Biorthogonal Multiwavelets on the Interval: Cubic Hermite Splines

Wolfgang Dahmen, Bin Han, Rong-Qing Jia and Angela Kunoth


Starting with Hermite cubic splines as primal multigenerator, first a
dual multigenerator on the whole real line is constructed which
consists of continuous functions, has small support and is exact of
order two. We then derive multiresolution sequences on the interval
while retaining the polynomial exactness on the primal and dual side.
This guarantees moment conditions of the corresponding wavelets. The
concept of stable completions by Carnicer, Dahmen, Pena is then used
to construct corresponding primal and dual multiwavelets on the
interval as follows.

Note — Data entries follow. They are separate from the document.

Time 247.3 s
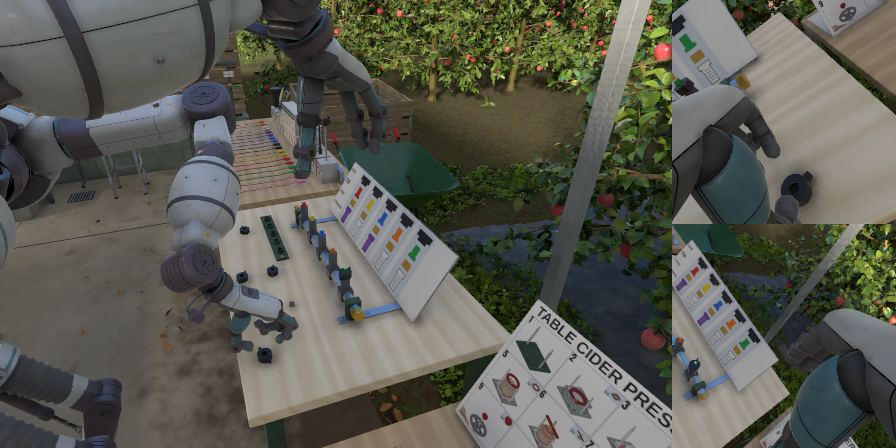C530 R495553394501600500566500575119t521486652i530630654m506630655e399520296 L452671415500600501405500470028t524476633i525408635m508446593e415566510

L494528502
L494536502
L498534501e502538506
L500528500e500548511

An appropriate variation of what is known as
hierarchical basis in finite element methods is shown to be an initial
completion. This is then in a second step projected into the desired
complements spanned by compactly supported biorthogonal multiwavelets.
The masks of all multigenerators and multiwavelets are finite so that
decomposition and reconstruction algorithms are simple and efficient.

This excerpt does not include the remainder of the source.